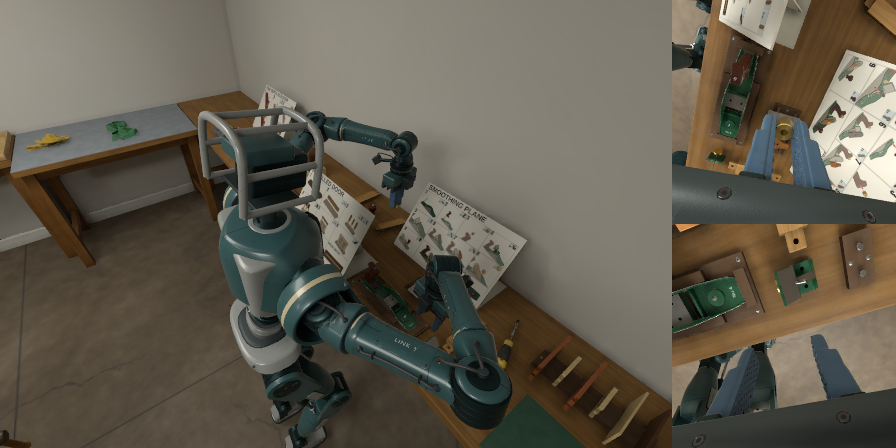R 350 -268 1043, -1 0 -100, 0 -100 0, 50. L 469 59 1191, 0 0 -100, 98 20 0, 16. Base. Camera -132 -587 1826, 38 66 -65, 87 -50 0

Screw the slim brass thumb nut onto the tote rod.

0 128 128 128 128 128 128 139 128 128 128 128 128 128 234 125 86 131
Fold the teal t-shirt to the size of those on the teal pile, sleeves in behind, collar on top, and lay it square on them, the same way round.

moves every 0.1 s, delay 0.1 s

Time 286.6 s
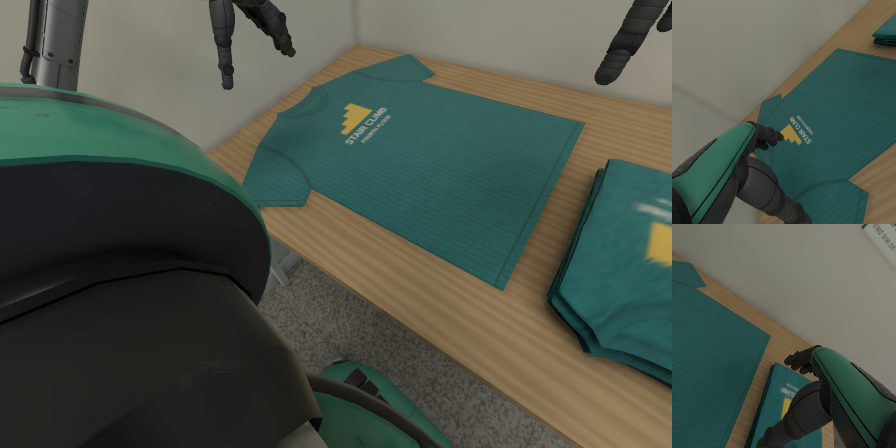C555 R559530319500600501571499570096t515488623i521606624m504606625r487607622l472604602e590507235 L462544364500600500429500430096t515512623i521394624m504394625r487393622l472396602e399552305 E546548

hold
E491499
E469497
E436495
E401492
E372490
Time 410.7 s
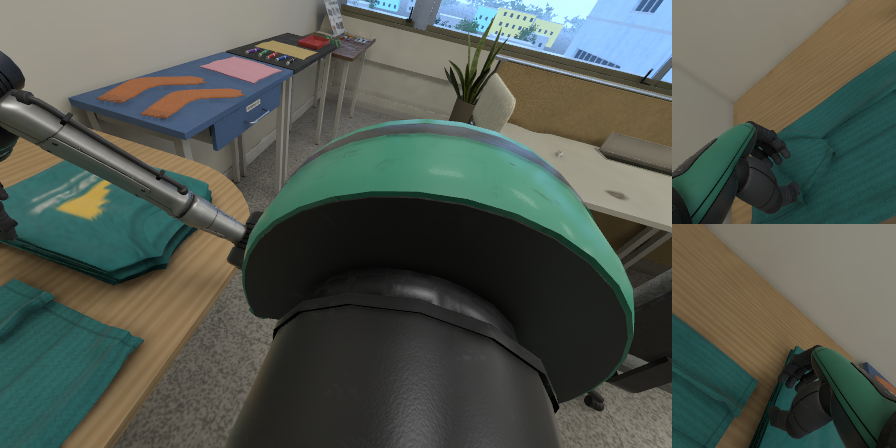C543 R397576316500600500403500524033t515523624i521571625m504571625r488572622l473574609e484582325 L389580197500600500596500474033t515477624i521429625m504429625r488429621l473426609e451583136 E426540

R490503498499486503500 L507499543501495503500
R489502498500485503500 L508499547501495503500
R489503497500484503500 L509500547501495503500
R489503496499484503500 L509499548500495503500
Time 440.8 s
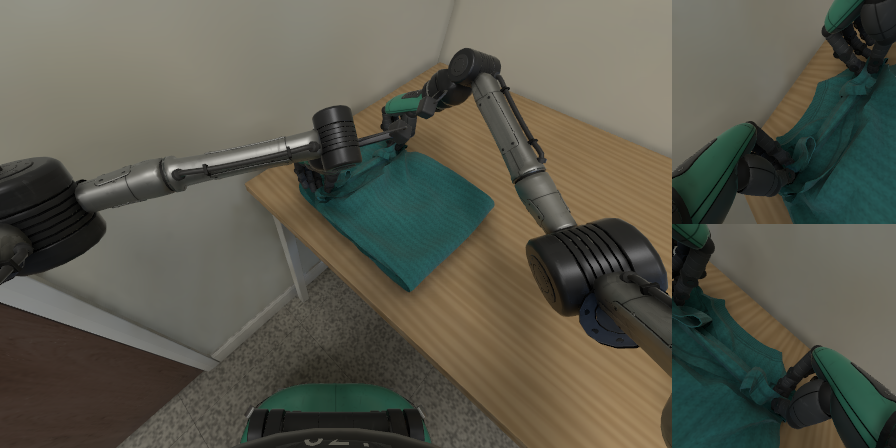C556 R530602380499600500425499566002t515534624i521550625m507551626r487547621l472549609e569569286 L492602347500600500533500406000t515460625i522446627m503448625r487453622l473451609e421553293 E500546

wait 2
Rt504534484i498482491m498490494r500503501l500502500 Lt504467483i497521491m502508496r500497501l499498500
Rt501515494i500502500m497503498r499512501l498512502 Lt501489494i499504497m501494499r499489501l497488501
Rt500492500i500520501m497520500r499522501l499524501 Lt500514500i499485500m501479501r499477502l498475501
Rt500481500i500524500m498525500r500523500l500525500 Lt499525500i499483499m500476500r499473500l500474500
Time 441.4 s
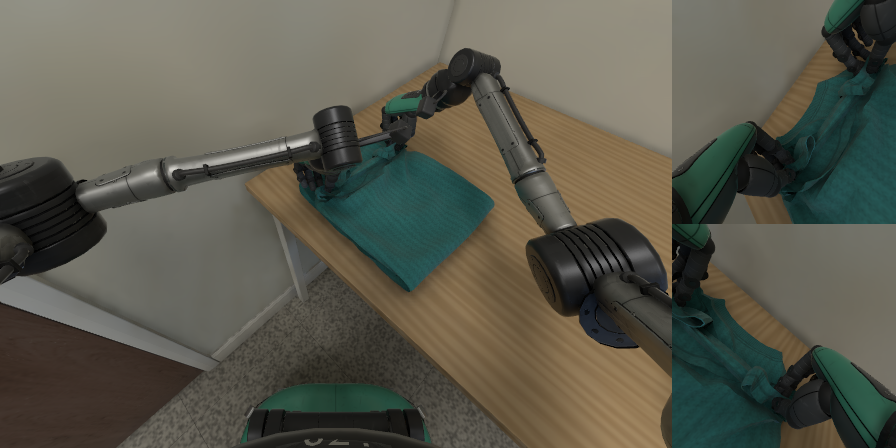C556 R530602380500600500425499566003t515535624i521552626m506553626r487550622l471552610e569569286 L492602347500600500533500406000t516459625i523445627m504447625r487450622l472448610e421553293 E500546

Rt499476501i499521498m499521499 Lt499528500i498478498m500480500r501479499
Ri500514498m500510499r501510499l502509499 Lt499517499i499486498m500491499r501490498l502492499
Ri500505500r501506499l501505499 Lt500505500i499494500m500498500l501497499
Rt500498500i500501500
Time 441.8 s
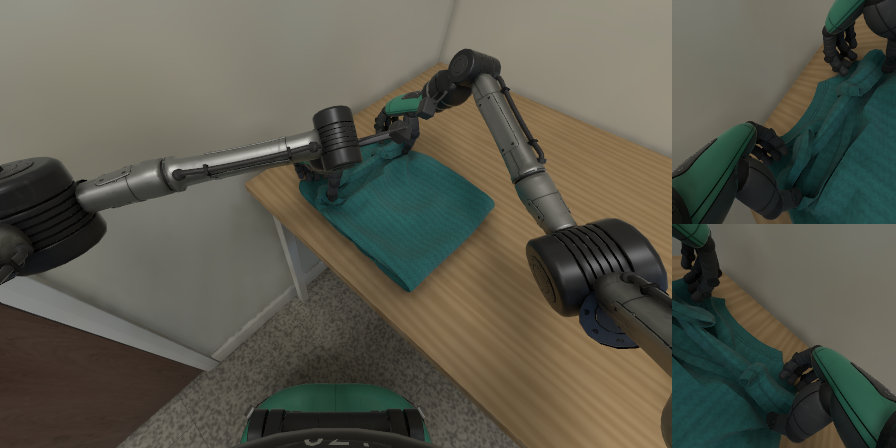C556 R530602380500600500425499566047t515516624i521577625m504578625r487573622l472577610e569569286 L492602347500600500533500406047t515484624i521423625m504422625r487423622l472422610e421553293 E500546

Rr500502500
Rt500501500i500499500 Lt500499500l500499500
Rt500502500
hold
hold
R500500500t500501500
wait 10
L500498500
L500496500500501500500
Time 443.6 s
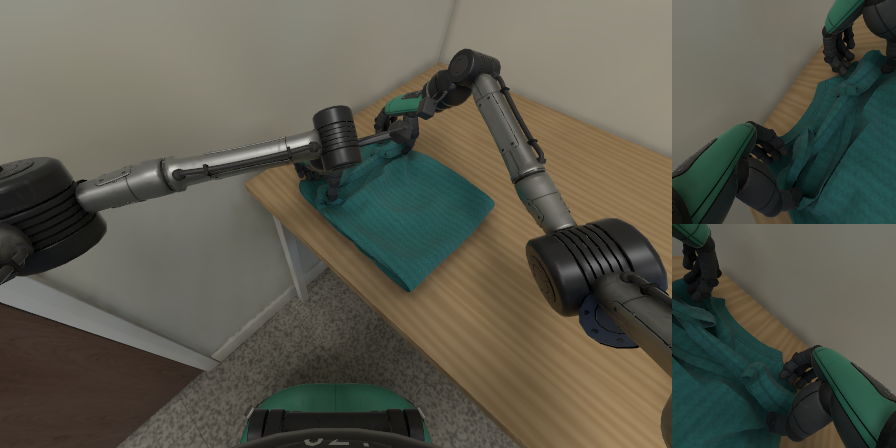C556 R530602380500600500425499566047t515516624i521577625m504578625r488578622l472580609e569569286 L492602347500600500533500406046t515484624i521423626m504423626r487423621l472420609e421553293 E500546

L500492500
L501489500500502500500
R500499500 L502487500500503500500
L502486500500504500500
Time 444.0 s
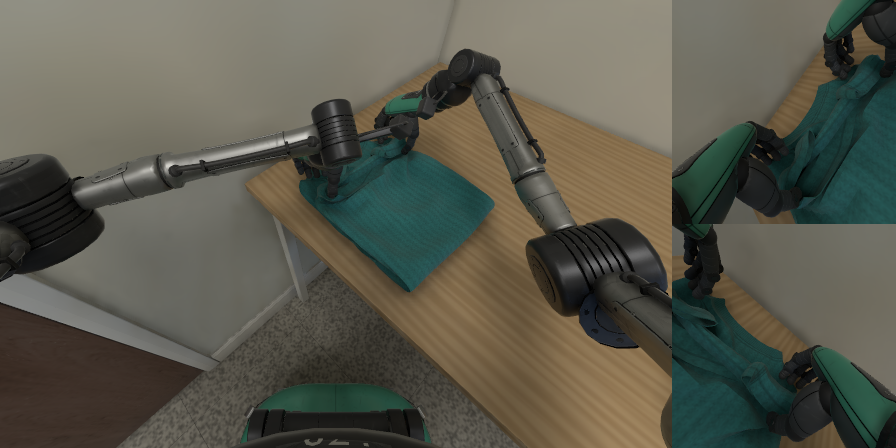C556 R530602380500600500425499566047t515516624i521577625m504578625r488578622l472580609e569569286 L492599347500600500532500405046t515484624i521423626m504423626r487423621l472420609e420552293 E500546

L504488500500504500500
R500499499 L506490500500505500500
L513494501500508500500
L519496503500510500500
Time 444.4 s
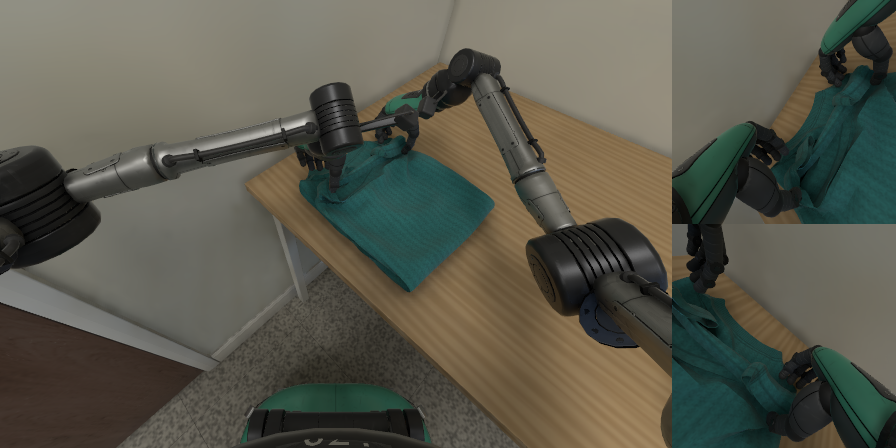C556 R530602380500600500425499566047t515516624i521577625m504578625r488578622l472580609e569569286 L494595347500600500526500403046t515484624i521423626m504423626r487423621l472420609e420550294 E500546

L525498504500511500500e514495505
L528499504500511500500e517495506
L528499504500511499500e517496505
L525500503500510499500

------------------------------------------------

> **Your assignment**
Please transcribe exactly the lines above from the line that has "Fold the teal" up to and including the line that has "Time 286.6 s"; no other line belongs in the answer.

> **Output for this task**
Fold the teal t-shirt to the size of those on the teal pile, sleeves in behind, collar on top, and lay it square on them, the same way round.

moves every 0.1 s, delay 0.1 s

Time 286.6 s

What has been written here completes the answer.